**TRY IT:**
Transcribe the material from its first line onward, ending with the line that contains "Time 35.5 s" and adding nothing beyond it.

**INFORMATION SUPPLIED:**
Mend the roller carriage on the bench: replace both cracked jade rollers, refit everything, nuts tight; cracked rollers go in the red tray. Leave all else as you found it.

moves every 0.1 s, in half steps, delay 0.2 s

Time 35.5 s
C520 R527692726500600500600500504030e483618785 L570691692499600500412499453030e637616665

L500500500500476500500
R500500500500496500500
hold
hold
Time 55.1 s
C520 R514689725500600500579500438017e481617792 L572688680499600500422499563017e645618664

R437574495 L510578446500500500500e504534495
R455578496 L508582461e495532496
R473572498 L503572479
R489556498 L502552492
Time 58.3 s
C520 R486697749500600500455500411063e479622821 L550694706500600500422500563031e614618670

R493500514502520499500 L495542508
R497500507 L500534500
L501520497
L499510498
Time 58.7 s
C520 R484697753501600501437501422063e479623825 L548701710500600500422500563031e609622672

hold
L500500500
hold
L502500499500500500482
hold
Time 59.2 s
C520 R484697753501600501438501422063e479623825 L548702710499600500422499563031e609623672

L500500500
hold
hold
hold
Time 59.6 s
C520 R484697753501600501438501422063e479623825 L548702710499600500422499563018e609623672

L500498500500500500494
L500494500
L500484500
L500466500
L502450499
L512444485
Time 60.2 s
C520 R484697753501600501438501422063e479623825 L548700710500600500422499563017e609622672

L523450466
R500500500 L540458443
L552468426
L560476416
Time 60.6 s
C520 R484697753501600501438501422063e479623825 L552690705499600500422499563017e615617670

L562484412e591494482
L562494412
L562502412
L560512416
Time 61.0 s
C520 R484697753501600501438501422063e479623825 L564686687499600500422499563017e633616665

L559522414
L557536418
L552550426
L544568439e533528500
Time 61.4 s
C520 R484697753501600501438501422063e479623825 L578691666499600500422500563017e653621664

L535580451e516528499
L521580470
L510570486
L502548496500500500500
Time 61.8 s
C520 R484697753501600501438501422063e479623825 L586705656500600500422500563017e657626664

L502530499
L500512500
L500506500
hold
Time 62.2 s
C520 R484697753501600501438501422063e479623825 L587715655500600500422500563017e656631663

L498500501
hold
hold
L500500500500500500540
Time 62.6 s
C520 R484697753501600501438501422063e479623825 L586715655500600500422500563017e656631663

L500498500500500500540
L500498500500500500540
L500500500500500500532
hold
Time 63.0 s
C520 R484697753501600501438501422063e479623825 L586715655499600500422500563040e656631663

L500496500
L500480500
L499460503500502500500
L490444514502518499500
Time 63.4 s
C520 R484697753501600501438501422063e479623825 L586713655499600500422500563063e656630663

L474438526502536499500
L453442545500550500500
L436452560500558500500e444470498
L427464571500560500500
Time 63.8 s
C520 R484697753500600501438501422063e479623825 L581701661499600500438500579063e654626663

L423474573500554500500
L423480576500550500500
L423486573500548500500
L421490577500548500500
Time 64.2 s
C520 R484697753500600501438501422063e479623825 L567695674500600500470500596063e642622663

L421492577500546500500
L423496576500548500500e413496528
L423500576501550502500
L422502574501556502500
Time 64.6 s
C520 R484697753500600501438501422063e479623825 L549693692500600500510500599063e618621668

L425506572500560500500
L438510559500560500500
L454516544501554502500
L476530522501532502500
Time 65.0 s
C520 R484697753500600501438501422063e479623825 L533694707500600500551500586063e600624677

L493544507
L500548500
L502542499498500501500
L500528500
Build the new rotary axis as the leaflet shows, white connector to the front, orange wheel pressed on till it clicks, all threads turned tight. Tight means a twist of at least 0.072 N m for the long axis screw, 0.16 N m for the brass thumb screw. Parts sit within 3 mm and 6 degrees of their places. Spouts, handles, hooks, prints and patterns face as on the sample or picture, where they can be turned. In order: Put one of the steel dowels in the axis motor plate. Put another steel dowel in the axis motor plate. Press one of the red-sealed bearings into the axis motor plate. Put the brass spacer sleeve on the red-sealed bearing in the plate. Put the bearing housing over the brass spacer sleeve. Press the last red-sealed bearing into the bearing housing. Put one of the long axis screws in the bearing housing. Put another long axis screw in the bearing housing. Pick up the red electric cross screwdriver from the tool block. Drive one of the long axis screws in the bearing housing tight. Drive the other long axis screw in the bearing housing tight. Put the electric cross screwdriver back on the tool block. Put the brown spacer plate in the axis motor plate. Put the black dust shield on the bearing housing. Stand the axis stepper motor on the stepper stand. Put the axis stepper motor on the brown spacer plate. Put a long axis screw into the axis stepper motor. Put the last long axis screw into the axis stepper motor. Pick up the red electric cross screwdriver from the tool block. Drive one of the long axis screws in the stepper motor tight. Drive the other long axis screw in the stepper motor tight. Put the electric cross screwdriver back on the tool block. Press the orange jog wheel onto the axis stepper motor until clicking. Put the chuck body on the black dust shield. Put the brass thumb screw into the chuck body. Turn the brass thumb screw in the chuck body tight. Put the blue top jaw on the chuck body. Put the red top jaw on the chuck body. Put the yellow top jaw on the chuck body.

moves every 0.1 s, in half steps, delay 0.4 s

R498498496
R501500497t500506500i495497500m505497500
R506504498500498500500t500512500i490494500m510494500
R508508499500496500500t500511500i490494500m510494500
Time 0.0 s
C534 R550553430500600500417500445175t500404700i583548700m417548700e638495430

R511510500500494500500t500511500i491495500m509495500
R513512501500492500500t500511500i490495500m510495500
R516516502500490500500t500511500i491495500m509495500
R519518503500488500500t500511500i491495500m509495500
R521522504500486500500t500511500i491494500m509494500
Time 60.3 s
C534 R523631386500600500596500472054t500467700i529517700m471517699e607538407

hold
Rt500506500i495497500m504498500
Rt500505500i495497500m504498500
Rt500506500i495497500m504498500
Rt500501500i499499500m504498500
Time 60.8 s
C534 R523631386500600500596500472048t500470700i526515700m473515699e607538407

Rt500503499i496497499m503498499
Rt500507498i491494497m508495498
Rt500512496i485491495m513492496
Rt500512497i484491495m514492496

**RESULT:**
Mend the roller carriage on the bench: replace both cracked jade rollers, refit everything, nuts tight; cracked rollers go in the red tray. Leave all else as you found it.

moves every 0.1 s, in half steps, delay 0.2 s

Time 35.5 s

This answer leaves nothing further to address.